Вчера были Петровы-Водкины.

18 ноября

. Николай Радлов рассказал Ю.А. следующий анекдот. Радек шел куда-то с Лениным и рассказывал ему анекдоты, до которых Ленин был большой любитель, беседовали двое: большевик и хохол. Большевик говорит: «Наша революция уже перекидывается в Германию, будет революция в Германии, во Франции, в Италии, в Америке». – «Не, того не будет», – спокойно отвечает хохол. «А почему же?» – «Жидив не хватит!» Ленин очень смеялся. Через некоторое время было заседание Коминтерна, Радек получает записочку от Ленина: «Ваш хохол был не прав… Хватит!»

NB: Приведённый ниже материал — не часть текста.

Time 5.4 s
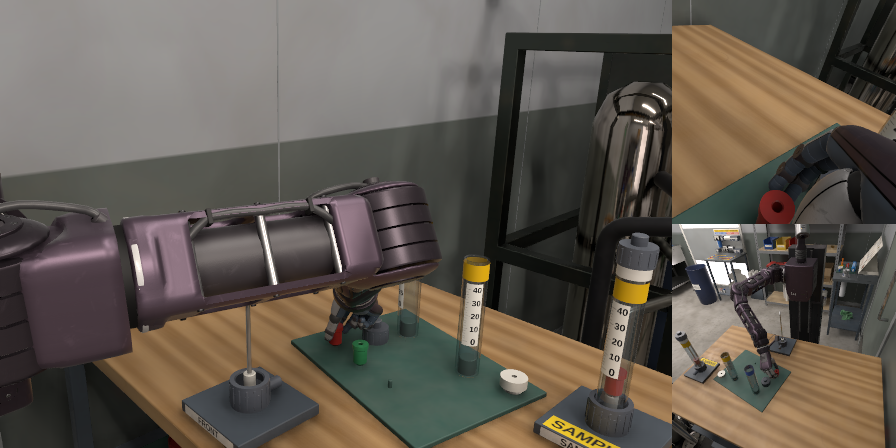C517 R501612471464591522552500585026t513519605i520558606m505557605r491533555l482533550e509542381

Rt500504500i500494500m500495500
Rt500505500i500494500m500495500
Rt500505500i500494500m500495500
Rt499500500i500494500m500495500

Обедали у Шишковых. Праздновались именины Клавочки и выход из печати «Угрюм-реки»[442]. Вещь эту я не читала, кто ругает, кто хвалит. Я не хотела к ним идти, предвкушая шум Толстого, непристойности и тоску. Прежде Алексей Николаевич вносил с собой массу веселья; с тех пор же, как им все более овладевает правительственный восторг, его шум становится какой-то официозной демагогией. Шишков, например, боится оппонировать. «Когда Алеша говорит, я уж молчу, кто его знает». И шутя: «А вдруг шепнет коммунистам». [В Москве писатели его называют осведомителем ГПУ.] Это, конечно, шутка. Толстых за обедом не было, к счастью. Были Соколовы, Коганы, Микитовы, Сергеевы, Львы, Петровы-Водкины, Марианна и Никита. И было очень приятно. Под влиянием очень вкусного обеда, хорошего вина все разговорились.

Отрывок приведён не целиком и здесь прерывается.